FET sensors have played a significant role in the device configuration of wearable soft sensors [74,75]. FETs are essential components in integrated circuits, which typically comprise a semiconductor channel connecting two electrical terminals, referred to as the source and drain, along with a third terminal known as the gate. As a mechanical sensor, FETs function by detecting changes in the electrical conductance of the semiconductor channel when subjected to mechanical stimuli. In the context of soft mechanical FET sensors, the selection and placement of sensing materials become critical, as they significantly determine the sensing mechanisms, the device structure and sensor performance. In general, FET-based soft mechanical sensors exhibit higher sensitivity, enabling them to detect even subtle mechanical deformations [76,77]. An intriguing aspect is that FET sensors can be scaled down to the micro-nanoscale, facilitating the development of miniature soft sensors ideal for embedding in confined spaces and creating sensor arrays, thereby making them suitable for a range of multimodal sensing applications. Furthermore, FET sensors seamlessly integrate with electronic-readout circuits and signal-processing components, streamlining the processes of data acquisition and analysis. These characteristics position FET-based devices as powerful tools in sensing applications, despite involving slightly more intricate manufacturing processes and additional electronics.
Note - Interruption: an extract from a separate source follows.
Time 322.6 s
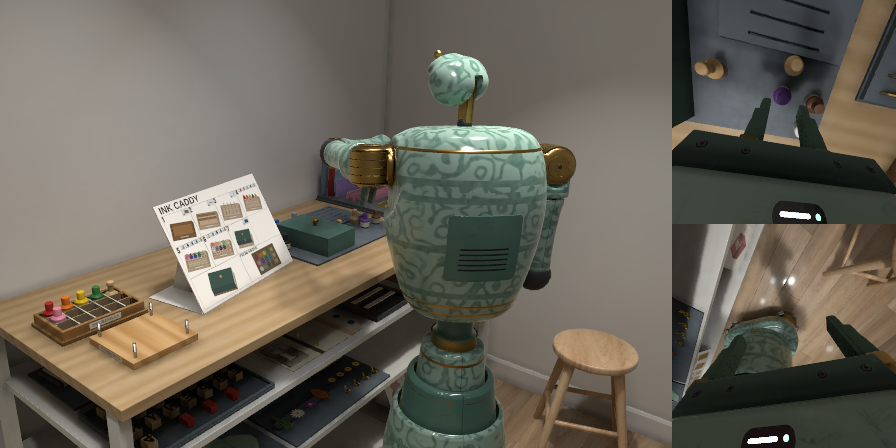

Target signals for hand-motion recognition
Wearable sensors designed to monitor hand movements primarily function by detecting skin deformations induced by these movements, or by observing action potentials that stem from muscle nerve activation. During actions such as bending or clenching of the hand, which prompt mechanical changes in the skin, these sensors gauge the strain experienced by the skin (Fig. 4e) [78]. To improve the reliability and precision of the signals collected, it is critical to ensure a conformal contact between the sensor and the skin. To facilitate this conformal contact on the wrinkled surface of the skin, sensors are typically fashioned from soft materials and are progressively designed to be thinner. Because strain wearable sensors necessitate the direct measurement of skin deformation, they tend to favor the piezoresistive method [45]. This approach can boost sensitivity, based on the sensor design, enabling the detection of signals from areas of minimal deformation such as the back of the hand or the arm, thereby playing a critical role in precisely identifying hand movements [79].
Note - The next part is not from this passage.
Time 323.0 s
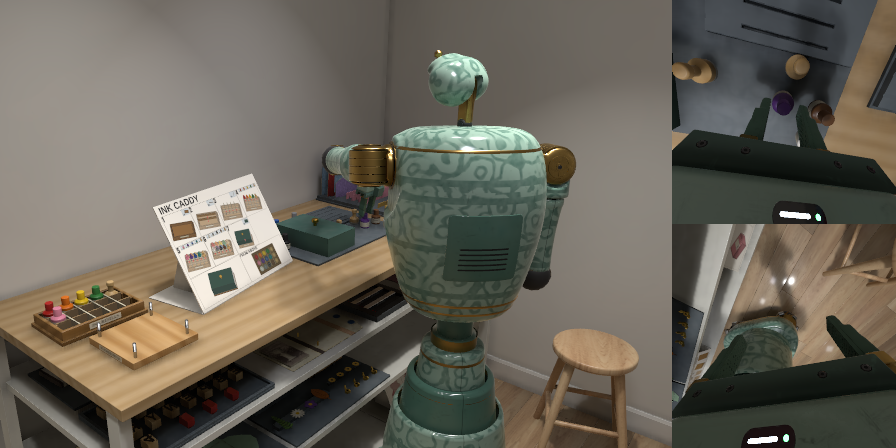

Beyond hand movements, wearable pressure sensors have been developed to register the pressure that arises when handling or making contact with specific objects [80,81]. Although wearable sensors deployed for strain measurement are generally considered capable of also detecting pressure, understanding the direction of the force imparted onto the skin by external elements, as well as the distribution ratio of this force in various directions, can pose challenges. Consequently, numerous capacitive sensor designs have been reported, each developed to independently measure the force in each direction. As an example of these sensors, a capacitive and transistor-based pressure sensor was developed, which can discern the shape of an object or perceive texture by emulating fingerprints, thanks to the arrangement of multiple sensors that can pinpoint the source of the pressure (Fig. 4f) [80,82–84].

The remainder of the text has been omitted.